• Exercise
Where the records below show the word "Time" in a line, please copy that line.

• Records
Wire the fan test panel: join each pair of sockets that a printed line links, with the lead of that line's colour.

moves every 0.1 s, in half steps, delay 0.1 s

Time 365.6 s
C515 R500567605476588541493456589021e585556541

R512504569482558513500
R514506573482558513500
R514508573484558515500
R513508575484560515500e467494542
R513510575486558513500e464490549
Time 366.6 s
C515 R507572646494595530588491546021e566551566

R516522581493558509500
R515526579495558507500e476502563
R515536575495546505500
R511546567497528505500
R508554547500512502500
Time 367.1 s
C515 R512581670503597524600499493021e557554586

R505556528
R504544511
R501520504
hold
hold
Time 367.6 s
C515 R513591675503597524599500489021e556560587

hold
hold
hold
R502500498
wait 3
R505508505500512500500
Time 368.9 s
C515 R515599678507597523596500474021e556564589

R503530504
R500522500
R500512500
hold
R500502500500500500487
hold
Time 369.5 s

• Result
Time 365.6 s
Time 366.6 s
Time 367.1 s
Time 367.6 s
Time 368.9 s
Time 369.5 s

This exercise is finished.